But I agree, this is not measuring the dispatch alone, it measuring a lot of suff (which I initially put to try to avoid branch prediction…)

I see. Lost of cache influence arises when using arrays for the benchmark…


#13

Times for a new version taking into account some comments above.

Output of C++:

concr
0.001477 seconds
abstr
0.007114 seconds

Output of Julia Nighty (0.7.0-DEV.2587):

concr
  1.556 ms (0 allocations: 0 bytes)
abstr
  43.301 ms (1999458 allocations: 30.51 MiB)
manual dispatch
  8.896 ms (0 allocations: 0 bytes)
union
  8.632 ms (0 allocations: 0 bytes)

Output of Julia 0.6.1:

concr
  1.573 ms (0 allocations: 0 bytes)
abstr
  61.823 ms (1999458 allocations: 30.51 MiB)
manual dispatch
  9.297 ms (0 allocations: 0 bytes)
union
  19.702 ms (999489 allocations: 15.25 MiB)

#14

It would be nice to see a graph with the evolution of the speed through different Julia versions.


#15

Re inlining: I am unsure what a fair comparison would be.

I think that automatic inlining of small virtual functions is a really cool feature of julia over C++, and the devs deserve to brag about it (but I am not so good at C++, take it with a grain of salt). However, the price of it is not benchmarked here: Code duplication because julia forgets binary compatibility of subclasses.

Re Juan: I agree, such a graph would be cool.


#16

I’m not sure what this means. Can you clarify?


#17

Sure, but please correct me if I’m wrong.

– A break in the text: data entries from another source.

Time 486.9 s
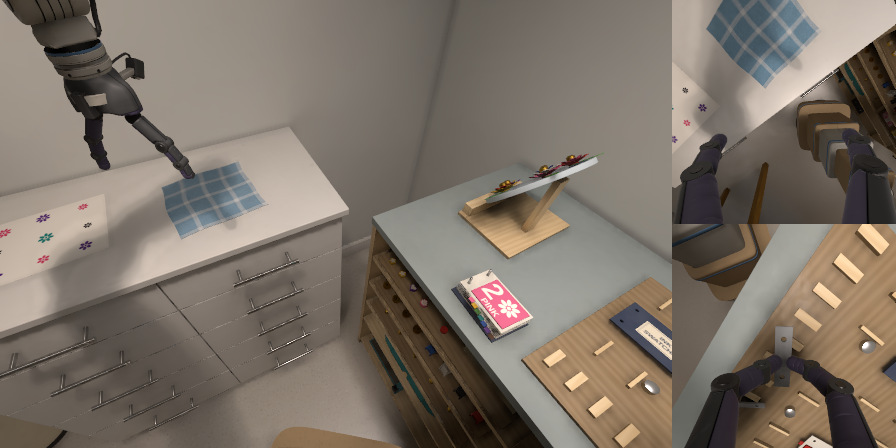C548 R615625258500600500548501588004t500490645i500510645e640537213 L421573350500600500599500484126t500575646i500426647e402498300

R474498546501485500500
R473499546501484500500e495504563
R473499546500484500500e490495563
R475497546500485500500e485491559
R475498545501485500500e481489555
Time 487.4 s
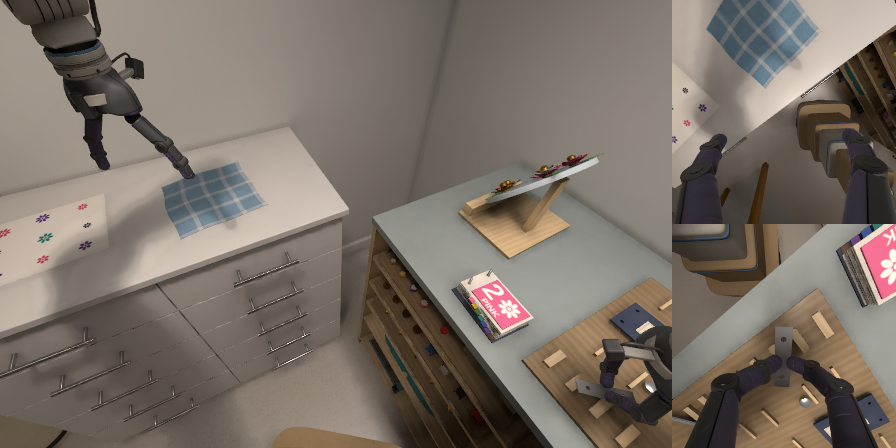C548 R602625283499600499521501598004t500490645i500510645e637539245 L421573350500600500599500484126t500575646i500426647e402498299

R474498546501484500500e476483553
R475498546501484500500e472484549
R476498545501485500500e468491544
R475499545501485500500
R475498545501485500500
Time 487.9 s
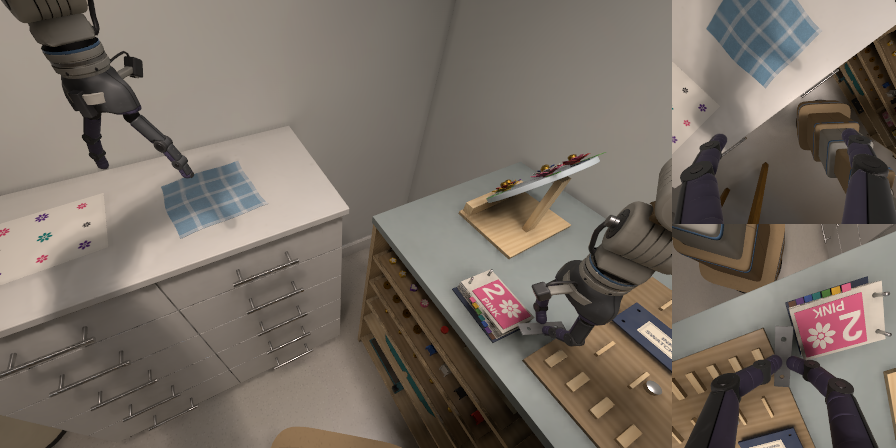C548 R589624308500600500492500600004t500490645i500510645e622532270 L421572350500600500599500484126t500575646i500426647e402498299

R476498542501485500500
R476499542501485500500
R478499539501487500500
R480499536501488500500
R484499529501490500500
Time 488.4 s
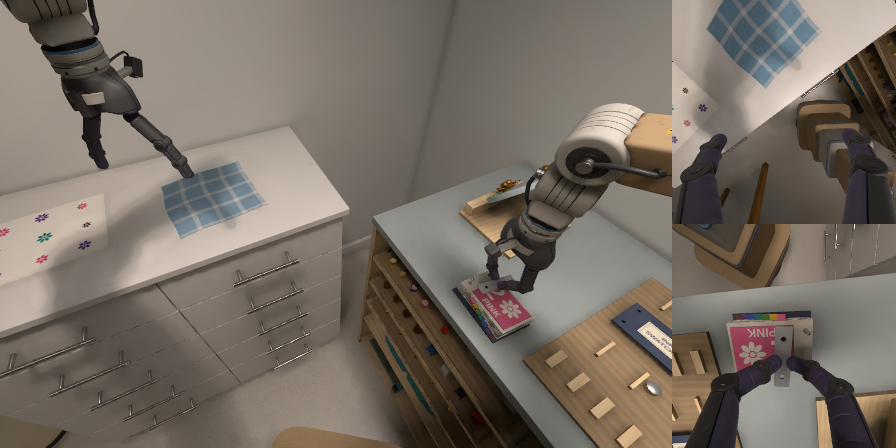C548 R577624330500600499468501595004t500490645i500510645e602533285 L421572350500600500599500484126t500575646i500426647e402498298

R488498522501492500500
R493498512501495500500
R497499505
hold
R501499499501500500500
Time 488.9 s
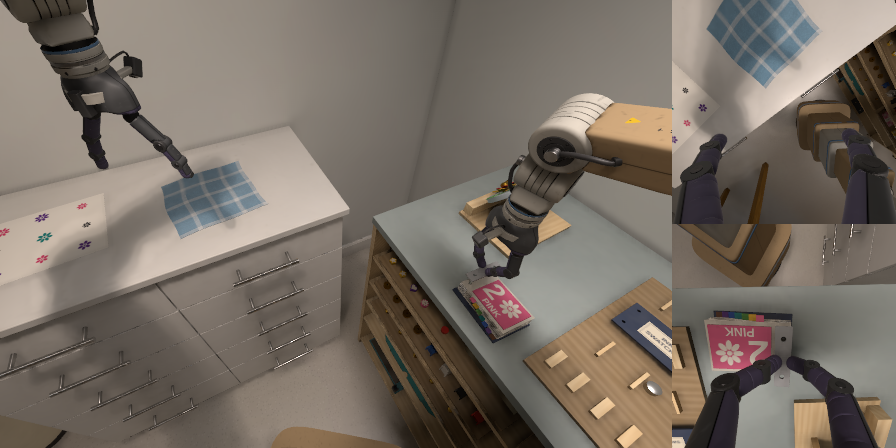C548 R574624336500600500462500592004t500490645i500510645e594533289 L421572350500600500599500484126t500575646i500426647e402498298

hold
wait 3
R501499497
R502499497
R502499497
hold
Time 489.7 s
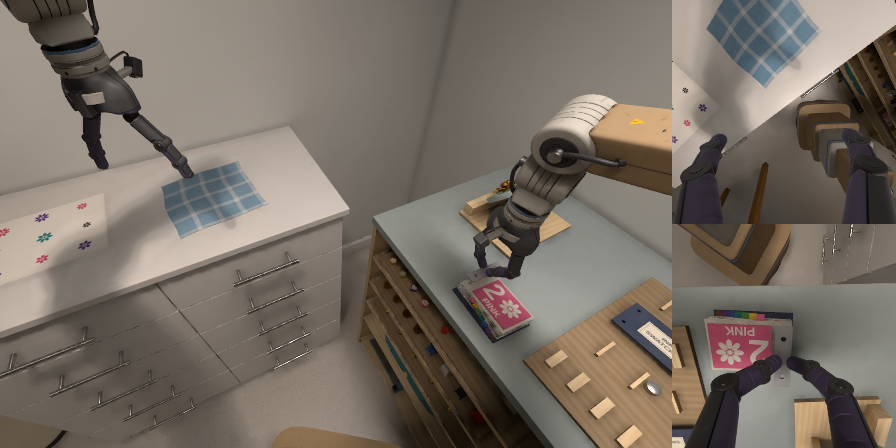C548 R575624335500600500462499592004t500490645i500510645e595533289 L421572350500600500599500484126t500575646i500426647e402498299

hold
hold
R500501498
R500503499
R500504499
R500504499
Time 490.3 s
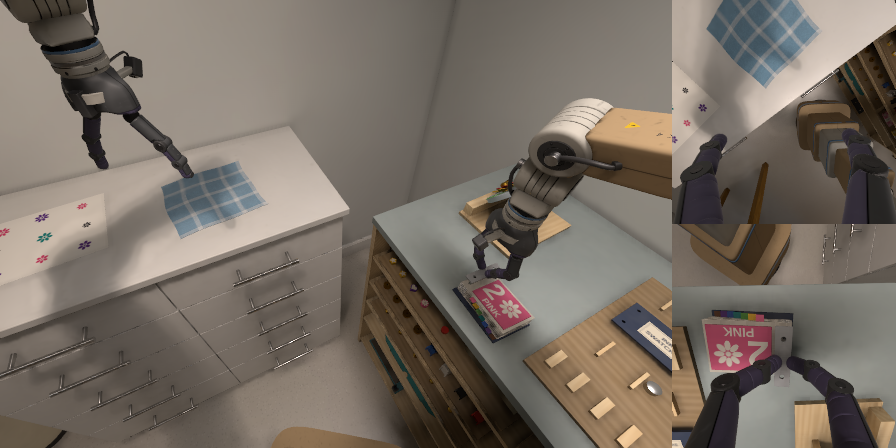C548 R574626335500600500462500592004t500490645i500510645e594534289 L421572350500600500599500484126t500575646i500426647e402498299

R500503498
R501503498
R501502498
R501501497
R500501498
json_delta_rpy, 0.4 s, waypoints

If I subclass in C++, and decide not to overwrite a virtual func (or the function was not virtual anyway), then no new code is generated. This is because subclasses are binary compatible: If B is a subclass of A, then functions compiled for A can seamlessly operate one instances of B.

As far as I know there is no way to tell Julia “this function can operate on the following types, but please compile code only once, they are binary compatible (for the purpose of this function)”.

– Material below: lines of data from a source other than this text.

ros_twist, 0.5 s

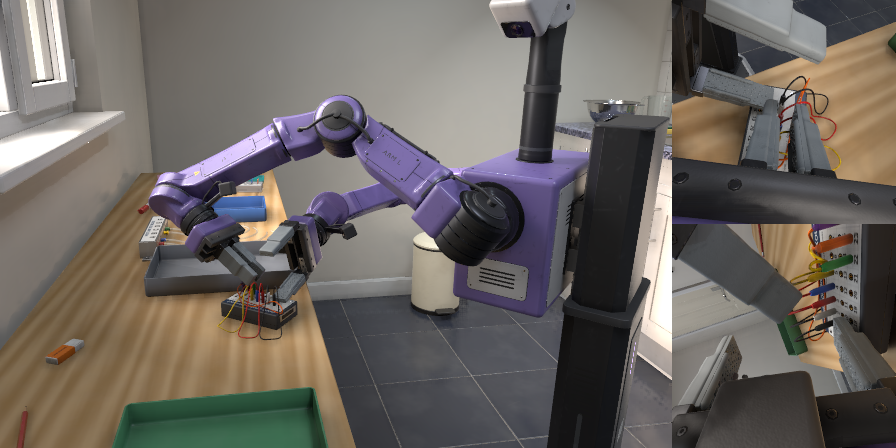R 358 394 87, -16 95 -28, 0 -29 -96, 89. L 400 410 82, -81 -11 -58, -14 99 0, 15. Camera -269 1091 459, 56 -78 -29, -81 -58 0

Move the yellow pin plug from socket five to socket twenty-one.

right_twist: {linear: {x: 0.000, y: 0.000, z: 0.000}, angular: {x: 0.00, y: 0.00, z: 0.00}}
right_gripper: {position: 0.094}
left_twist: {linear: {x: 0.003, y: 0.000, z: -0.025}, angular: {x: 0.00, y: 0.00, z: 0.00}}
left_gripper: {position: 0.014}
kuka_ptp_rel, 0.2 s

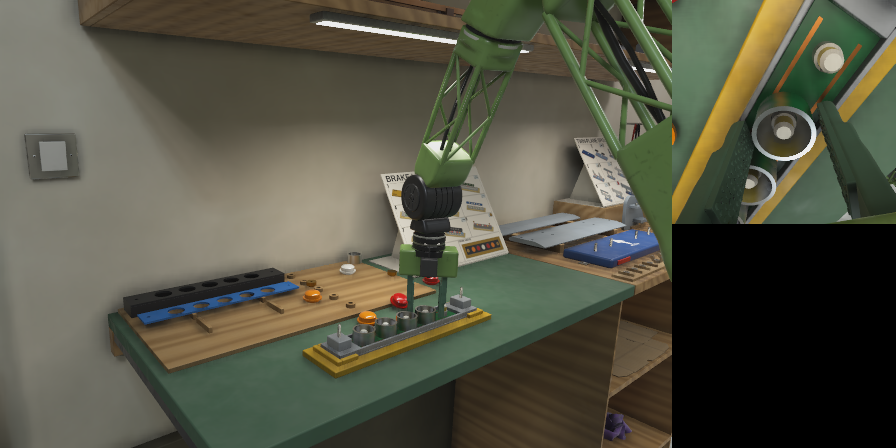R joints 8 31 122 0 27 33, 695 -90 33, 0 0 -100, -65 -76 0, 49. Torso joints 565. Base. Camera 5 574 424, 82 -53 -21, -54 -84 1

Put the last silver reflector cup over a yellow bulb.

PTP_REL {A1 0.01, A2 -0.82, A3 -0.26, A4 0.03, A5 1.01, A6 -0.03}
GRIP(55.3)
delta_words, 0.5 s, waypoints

Now, the C++ way is used a lot in practice: I subtype something from a library, without needing / compiling source-code for the lib: I need a header (or reverse the data layout), and the linker will find the methods for me. Nifty!

I think this does not work in julia, and as far as I gathered was never a design goal. This is not a problem for me, but you have to admit that this is pretty cool.

Edit: Ok, using union-types it might (?) be possible to tell julia this. But this is not the point: The author of the original method knows nothing of my new type, and I as later type-author declare that methods applying to type A also apply to my new type, without re-compilation.


#18